We buried Calum’s da today. We put him in the same patch of ground that we’d pretended to put Calum in. Eighteen months. I never thought the old man would last so long.

#

I remember the funeral. The other one. It rained hard, there was no wind and the water fell in heavy sheets across the graveyard. That place is on a hill and normally you can see for miles – from Lough Neagh in the east to the Sperrins in the west. That day, you couldn’t see as far as the grey stone wall that penned-in the dead.

The ground around the grave sucked at our feet and the wooden boards beneath our soles were swollen and soft, like decaying flesh.

Not that there was any of that in the coffin we were putting in the ground.

Calum’s dad turned to me after he threw a heavy clod of mud onto the empty box. He grabbed my arm, his fingers hard as bone and cold as death, and he fixed me with sunken grey eyes.

“No man should live longer than his children,” he said. I’d been Calum’s friend for twelve years and that was maybe the first time he ever spoke directly to me. He only spoke to me once more.

#

This is how we lost Calum.

The sky was the sharpest, fiercest blue with a single skiff of white cloud scraping the edge of space high above us. We were at Eskragh Lough, six of us. We’d dumped our bikes in the long grass that grew right to the edge of the lough, tossed our clothes behind us and dived into the water.

Eskragh’s not a big lough, but it’s deep and the water was still icy.

We roared at the shock of it and made for the big wooden raft that was tethered near the middle of the lough.

And then we lay, for an hour or two or more.

Sometimes we talked. Bullshit about girls or football or the Brits or music.

Sometimes we swam.

Sometimes we just lay and let our fingers and toes trail in the water.

Then, at some invisible signal like a flock of birds suddenly rising, we were up and off and swimming back towards the shore and our bikes.

But only five bikes were picked up.

We called and shouted. I swam back out to the raft. We swam deep into the lough.

We looked and looked. And then we went for help. And they looked and looked.

Eskragh isn’t big, but it is deep.

They never found Calum.

#

I was walking past Fallon’s, it’s an old man’s pub full of serious drinkers – men whose faces burn red with the tracery of veins spreading from their nose. The sacred heart lamps.

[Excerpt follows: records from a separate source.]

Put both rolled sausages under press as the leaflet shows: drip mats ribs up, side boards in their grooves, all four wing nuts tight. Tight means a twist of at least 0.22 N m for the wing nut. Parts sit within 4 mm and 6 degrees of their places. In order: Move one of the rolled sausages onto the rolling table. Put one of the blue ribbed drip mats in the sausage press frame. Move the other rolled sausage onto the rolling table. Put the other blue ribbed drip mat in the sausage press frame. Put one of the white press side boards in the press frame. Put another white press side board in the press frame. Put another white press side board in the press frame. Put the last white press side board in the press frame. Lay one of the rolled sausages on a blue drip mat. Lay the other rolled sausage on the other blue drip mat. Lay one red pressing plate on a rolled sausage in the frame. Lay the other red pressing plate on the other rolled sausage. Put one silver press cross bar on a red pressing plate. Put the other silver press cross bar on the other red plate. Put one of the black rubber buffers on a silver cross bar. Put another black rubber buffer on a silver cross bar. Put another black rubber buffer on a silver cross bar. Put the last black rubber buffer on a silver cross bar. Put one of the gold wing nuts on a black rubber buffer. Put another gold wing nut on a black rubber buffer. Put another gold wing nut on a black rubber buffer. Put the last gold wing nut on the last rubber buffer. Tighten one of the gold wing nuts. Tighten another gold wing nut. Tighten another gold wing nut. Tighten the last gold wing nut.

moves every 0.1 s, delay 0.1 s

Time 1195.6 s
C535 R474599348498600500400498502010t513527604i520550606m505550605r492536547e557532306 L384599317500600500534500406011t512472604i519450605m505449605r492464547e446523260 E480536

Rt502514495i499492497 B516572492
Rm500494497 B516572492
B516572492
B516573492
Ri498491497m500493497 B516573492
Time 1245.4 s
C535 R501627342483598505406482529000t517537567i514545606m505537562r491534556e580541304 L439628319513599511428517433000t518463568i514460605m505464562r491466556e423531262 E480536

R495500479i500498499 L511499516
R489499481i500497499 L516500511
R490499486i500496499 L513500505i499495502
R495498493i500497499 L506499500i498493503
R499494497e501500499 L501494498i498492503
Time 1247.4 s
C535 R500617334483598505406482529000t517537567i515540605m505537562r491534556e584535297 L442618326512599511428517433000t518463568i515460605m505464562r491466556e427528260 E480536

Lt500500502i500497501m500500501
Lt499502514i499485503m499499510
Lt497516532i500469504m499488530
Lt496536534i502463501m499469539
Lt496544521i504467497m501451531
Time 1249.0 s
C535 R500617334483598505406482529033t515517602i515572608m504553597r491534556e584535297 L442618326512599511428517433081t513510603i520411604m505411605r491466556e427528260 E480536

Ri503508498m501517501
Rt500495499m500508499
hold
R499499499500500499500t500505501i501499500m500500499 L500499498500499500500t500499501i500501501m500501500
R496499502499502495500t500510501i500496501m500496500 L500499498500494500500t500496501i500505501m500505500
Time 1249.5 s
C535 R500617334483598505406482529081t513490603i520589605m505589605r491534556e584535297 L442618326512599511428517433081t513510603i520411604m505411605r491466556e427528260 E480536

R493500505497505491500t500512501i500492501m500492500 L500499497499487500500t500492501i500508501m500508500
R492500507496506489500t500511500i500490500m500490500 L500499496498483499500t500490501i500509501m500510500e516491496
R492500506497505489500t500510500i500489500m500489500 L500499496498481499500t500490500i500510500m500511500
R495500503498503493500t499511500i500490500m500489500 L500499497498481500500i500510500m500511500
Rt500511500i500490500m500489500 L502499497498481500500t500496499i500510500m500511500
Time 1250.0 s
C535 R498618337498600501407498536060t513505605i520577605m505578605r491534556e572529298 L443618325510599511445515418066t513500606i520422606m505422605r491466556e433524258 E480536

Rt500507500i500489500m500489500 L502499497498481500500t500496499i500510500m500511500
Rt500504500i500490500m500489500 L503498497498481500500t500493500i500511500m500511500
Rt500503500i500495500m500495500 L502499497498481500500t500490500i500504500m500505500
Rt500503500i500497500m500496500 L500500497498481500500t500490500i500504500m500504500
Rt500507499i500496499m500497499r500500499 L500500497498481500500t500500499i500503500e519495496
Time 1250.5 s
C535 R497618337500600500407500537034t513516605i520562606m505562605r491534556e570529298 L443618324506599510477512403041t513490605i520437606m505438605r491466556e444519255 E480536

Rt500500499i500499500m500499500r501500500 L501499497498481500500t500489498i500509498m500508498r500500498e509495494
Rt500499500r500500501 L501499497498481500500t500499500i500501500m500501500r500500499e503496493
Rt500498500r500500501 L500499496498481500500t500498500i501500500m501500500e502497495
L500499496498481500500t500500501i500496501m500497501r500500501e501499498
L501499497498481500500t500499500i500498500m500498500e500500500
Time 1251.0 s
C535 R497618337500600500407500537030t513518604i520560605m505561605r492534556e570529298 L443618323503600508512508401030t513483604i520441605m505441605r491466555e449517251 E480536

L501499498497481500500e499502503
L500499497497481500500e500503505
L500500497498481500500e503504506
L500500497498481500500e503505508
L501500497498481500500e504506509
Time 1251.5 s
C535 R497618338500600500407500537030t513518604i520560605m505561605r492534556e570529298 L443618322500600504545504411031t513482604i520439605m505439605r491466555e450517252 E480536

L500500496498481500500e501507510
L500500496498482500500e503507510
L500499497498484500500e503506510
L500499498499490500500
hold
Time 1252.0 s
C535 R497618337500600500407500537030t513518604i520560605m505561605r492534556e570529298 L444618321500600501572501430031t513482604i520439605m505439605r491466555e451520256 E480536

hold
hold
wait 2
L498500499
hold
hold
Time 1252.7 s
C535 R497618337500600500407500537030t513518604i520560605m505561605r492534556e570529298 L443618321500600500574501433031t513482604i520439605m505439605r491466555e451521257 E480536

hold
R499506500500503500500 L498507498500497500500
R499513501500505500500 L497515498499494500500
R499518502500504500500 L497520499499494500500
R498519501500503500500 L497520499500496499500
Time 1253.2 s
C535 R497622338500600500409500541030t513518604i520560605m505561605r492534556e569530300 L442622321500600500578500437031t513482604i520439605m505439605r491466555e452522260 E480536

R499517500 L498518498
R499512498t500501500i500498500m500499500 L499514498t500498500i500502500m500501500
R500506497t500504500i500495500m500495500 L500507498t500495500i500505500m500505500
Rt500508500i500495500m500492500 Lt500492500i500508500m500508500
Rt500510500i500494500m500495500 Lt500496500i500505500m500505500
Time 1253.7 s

Calum’s da came stumbling out, hard drunk on a Thursday afternoon. I was walking home from school, still in my uniform, and almost walked into him.

He looked at me. Did he recognise me? I don’t know.

I opened my mouth to say something but found I didn’t have any words.

“Eskragh took my son,” he said. “It won’t give him back.”

#

It’s dark. Eskragh is black and slick and smooth and it laps stickily at my feet, spreading a sickly chill up my body.

I take off my shirt and stand naked and shivering before the lough.

I take a breath and then I wade in fast, knowing that I must move quickly before the cold takes away my will. Another breath, almost a gasp as the water grips my chest, and then I dive in.

Down.

Already my lungs are aching.

Down.

Eskragh isn’t a big lake, but it’s deep.